Tuesday, May 19, 2009

Day 06

The beach near on Aloita resort - not a bad view.

Try not enjoying yourself here

Bait fish under the dock

Aloita Resort from the water

Calm conditions on the Indian Ocean

The beak of the lizard fish

Our captain with his catch

Andrew and Nick enjoying a sunset and a Bintang on the Navi

Day, meet night. Night, this is day.

When Day 6 broke, we were still steaming down to a surf spot called Icelands. It's supposed to be a good wave, however there wasn't much swell out there so it wasn't really doing it's thing. It was still WAY better than the surf at home that day, but we were all kind of sunburnt and had a lot of really good surf the past few days most of us didn't surf that morning. Carrick needed to go to a nearby island resort that caters to divers to fill one of his scuba tanks. While we were steaming that night we hit a giant log that put a little scare into everyone. Luckily everything was okay after they removed that part that wedged itself into the bow of the boat. The island was about a half hour by speedboat and we set the fishing lines out to troll for fish on our way there, but didn't have any luck. As we neared the island it was easy to see why they picked this area for diving. The water was so clear you could see the bottom (which you could everywhere else we went, but it was ridicilous here). We tied up at their dock and watched the schools of baitfish being chased under the dock by black trevalle and skip jacks. The water was so damn clear you could see the fish hunting other fish.
When we finally went into the resort, it was breathtaking. Sand paths seperated beautiful wooden bungalows that were right on the water. Palm trees lined the paths, beach and provided much needed shade from the already hot sun. Randy, John and I walked around while the tanks were being filled and talked with some of the guests and took a few photos. John and Randy were having a little trouble adapting to being back on land, but it didn't really seem to bother me. John told us he thought the steps at the resort were going up and down like they do when the boat is rocking.
After we left the resort, we set the lines back out and trolled around a few small islands that looked like they came straight up from the bottom of the ocean. We were about half way around the island when we hooked up with what seemed like a big fish. As it got closer, it was evident that it wasn't that big or powerful but a lizard fish. By the time it was close to the boat, it wasn't even putting up a fight and let Carrick reel it in on it's back. They are an ugly looking fish - kind of like a barracuda but without the teeth. It has a real long beak that hooked both hooks on the lure. By the time Carrick got it free, it was almost gone. We dumped it back and it kinda sunk to the bottom and was probably eaten by something else before it got to the bottom.

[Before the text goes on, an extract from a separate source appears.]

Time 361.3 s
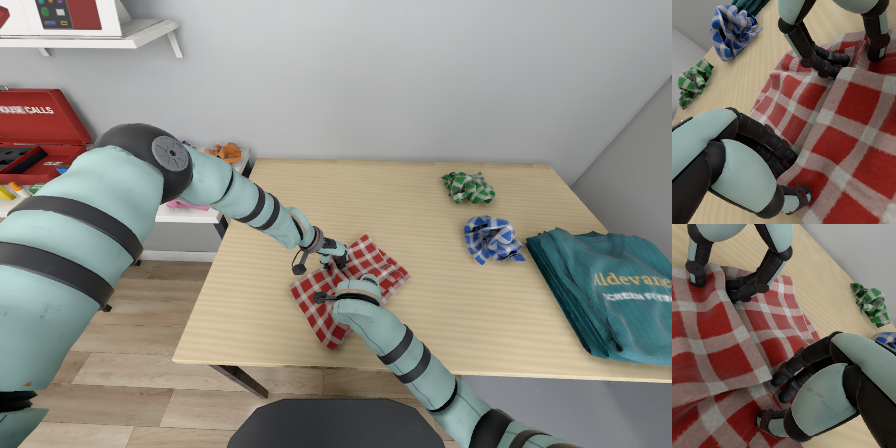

We didn't have much luck with catching any other fish on the trip back to the boat.
After lunch Brendan and I went snorkeling on a reef near the boat. Jeb took us over in the speedboat and dropped us in the channel and told us the current would take us back to the boat. The reef was mostly dead, but there was an occasional flowering of live reef and colorful fish. It was only 3 or 4 feet deep for a while, then it started to drop off - quickly. We were still a way from the boat and again I started to feel like shark bait. I wished Brendan luck and we double timed it back to the boat.
Later that afternoon we pulled anchor and headed down toward a spot called Lance's left. Back in the late 60's Lance came across this wave while sailing around the islands and liked it so much he decided to make a home for himself there. When other people starting coming there they thought they were the first ones to surf it, until this guy came out of the jungle. I couldn't even image. Anyway, we surfed a nearby left reef break wave called Monkey Jumps. ( I know another weird one - there was no explanation for that one) It picks up more swell and is near the calm anchorage. Frank and Randy surfed while the rest of us watched from the speedboat.
When we got back to the boat we had spectacular sunset and we couldn't even see the sun go under the horizon. The clouds near the horizon made patterns in the sky where night meets day. I guess it's supposed to be like that everywhere, but with light and air pollution it doesn't happen.